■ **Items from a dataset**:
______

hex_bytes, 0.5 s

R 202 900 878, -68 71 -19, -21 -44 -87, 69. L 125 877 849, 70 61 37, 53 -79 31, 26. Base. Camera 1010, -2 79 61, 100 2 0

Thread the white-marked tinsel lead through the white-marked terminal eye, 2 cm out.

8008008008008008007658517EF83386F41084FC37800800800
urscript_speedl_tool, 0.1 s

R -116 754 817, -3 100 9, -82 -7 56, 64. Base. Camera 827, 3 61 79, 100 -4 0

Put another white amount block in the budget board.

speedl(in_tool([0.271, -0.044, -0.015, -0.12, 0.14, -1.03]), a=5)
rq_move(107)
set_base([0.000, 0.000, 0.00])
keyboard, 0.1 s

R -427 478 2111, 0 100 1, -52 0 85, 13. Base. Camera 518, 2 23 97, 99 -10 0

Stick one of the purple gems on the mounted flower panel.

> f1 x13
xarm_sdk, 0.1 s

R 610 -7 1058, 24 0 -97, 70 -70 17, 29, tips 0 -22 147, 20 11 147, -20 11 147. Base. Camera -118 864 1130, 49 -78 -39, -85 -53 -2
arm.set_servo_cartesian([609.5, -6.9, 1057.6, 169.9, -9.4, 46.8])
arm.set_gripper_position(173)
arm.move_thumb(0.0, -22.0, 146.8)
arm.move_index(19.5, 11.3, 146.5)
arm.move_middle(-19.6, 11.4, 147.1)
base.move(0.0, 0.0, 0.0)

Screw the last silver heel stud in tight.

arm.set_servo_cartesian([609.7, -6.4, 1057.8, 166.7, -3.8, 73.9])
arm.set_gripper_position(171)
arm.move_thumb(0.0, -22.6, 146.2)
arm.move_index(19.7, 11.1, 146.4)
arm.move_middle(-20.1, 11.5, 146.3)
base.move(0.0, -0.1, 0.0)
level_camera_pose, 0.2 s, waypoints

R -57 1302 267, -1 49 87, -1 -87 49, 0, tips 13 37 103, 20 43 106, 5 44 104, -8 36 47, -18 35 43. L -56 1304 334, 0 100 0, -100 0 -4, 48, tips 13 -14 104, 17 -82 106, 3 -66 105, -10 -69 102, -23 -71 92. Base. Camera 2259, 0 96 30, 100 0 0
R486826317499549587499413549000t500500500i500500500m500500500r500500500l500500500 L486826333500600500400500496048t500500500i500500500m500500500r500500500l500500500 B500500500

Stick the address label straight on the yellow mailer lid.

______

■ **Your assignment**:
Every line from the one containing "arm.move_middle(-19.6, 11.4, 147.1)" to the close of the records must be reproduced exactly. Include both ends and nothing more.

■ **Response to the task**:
arm.move_middle(-19.6, 11.4, 147.1)
base.move(0.0, 0.0, 0.0)

Screw the last silver heel stud in tight.

arm.set_servo_cartesian([609.7, -6.4, 1057.8, 166.7, -3.8, 73.9])
arm.set_gripper_position(171)
arm.move_thumb(0.0, -22.6, 146.2)
arm.move_index(19.7, 11.1, 146.4)
arm.move_middle(-20.1, 11.5, 146.3)
base.move(0.0, -0.1, 0.0)
level_camera_pose, 0.2 s, waypoints

R -57 1302 267, -1 49 87, -1 -87 49, 0, tips 13 37 103, 20 43 106, 5 44 104, -8 36 47, -18 35 43. L -56 1304 334, 0 100 0, -100 0 -4, 48, tips 13 -14 104, 17 -82 106, 3 -66 105, -10 -69 102, -23 -71 92. Base. Camera 2259, 0 96 30, 100 0 0
R486826317499549587499413549000t500500500i500500500m500500500r500500500l500500500 L486826333500600500400500496048t500500500i500500500m500500500r500500500l500500500 B500500500

Stick the address label straight on the yellow mailer lid.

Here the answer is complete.